С развитием первобытных союзов и временных конфедераций (особенно у кочевых народов и скотоводов) коллективные стратегии стали более формализованными. Племена, объединявшиеся для масштабных набегов, начинали использовать сигнальные системы (дым, крик, ритуальные барабаны), символические маркеры принадлежности (рисунки на теле, головные уборы), а также модель разделения трофеев, регулируемую обычаями или престижем вождеств. Например, у скифов (по Геродоту) воины приносили отсечённые головы врагов вождю, чтобы получить свою долю добычи [Геродот, с. 243]. Эта практика демонстрирует не только ритуальную значимость победы, но и необходимость чёткого учета вклада каждого участника в общее дело.
В доисторической Европе и Западной Азии археологи находят свидетельства коллективных укреплений – рвов, валов и частоколов, требующих совместного строительства и охраны.
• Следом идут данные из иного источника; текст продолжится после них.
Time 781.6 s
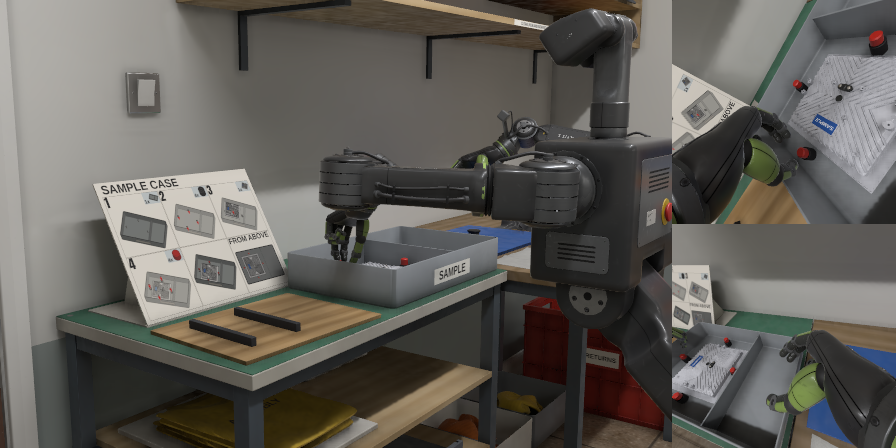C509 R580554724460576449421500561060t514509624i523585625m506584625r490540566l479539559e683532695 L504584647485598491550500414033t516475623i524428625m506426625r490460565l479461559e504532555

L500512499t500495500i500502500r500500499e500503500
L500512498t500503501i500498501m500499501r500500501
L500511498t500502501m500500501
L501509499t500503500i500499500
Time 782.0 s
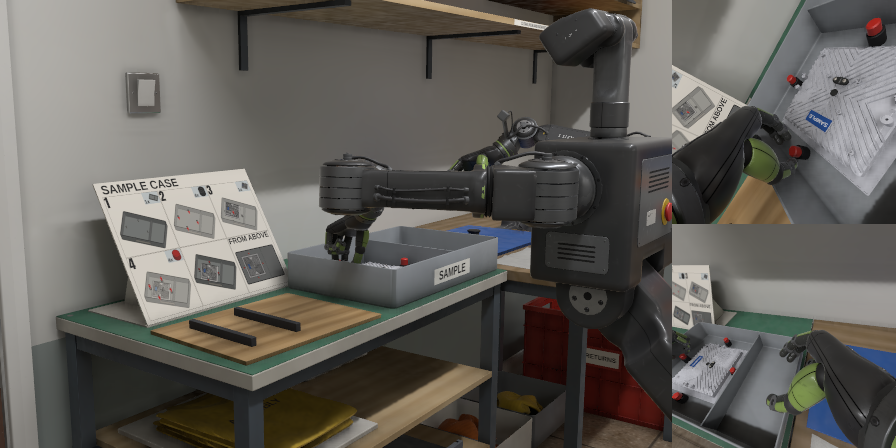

Такие поселения, например, в неолитических комплексах Катал-Хююк или Телль-Мардих, указывают на коллективное представление об обороне, планирование логистики, распределение боевых обязанностей между жителями [Hodder, с. 132]. Это доказывает, что стратегия защиты и нападения уже в IV–III тысячелетиях до н. э. выходила за пределы личной доблести и становилась делом общего интереса.
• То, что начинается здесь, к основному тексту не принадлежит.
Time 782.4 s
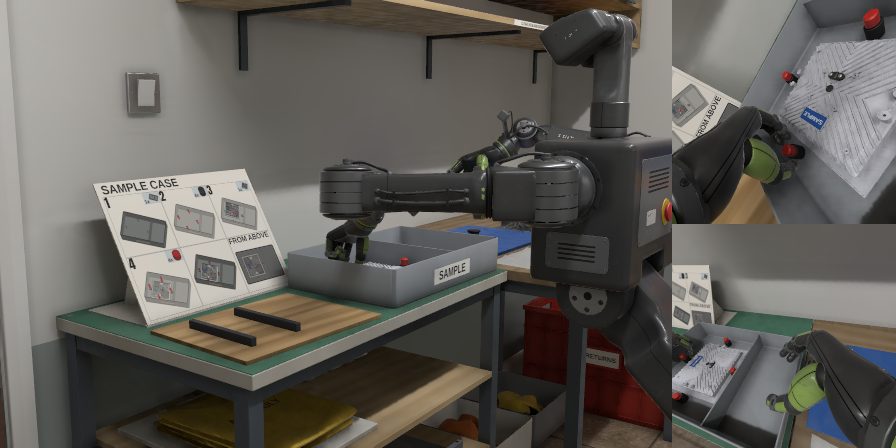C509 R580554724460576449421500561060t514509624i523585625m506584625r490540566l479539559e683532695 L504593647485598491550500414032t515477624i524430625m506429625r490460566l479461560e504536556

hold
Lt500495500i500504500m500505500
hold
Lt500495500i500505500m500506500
Также важно упомянуть и предварительное обсуждение, и принятие решений: во многих первобытных культурах перед войной собирались советы старейшин, мужчины обсуждали детали предстоящего нападения. Даже у таких народов, как бушмены или андаманцы, обладающих чрезвычайно простой социальной организацией, принято было советоваться перед боевыми действиями. Это говорит о существовании прообразов стратегического планирования – возможно, самого раннего варианта коллективной политики [Boehm, с. 178].
Всё это указывает на то, что война с самого начала не была хаотичной. Напротив, она требовала высокой степени организации, доверия и символического воображения. Стратегии возникали как необходимое следствие коллективного действия, и чем более сплочённым было сообщество, тем более эффективной становилась его военная машина. Таким образом, первые коллективные стратегии войны можно рассматривать как первичную школу социума: именно в них зарождались основы иерархии, координации, командования и культуры подчинения ради общей цели.
Выводы по главе 1
Рассмотрение войны в контексте примитивных обществ позволяет нам сделать важный вывод: война не является поздним или исключительно политическим феноменом. Она укоренена в глубинных пластах человеческой природы и сопровождает человечество с доисторических времён, будучи изначально неотделимой от самой структуры выживания, социальной организации и развития коллективного мышления. Война в первобытных обществах не была абсурдным актом разрушения ради разрушения – напротив, она выступала функциональным, целесообразным и, в определённой мере, естественным способом перераспределения ресурсов, защиты границ, формирования идентичности и, что особенно важно, – построения социальной сплочённости.
В первобытных культурах граница между охотой и войной была весьма размытой. Умения, необходимые для успешной охоты – скрытность, командная работа, способность предвидеть поведение противника, – в равной мере применялись в межплеменных конфликтах. Следовательно, война в своих ранних формах органически вытекала из охотничьих практик и, по сути, являлась расширением охотничьего опыта на межчеловеческие отношения. Это подтверждает гипотезу, что война была встроена в эволюционный набор инструментов Homo sapiens задолго до появления организованных государств.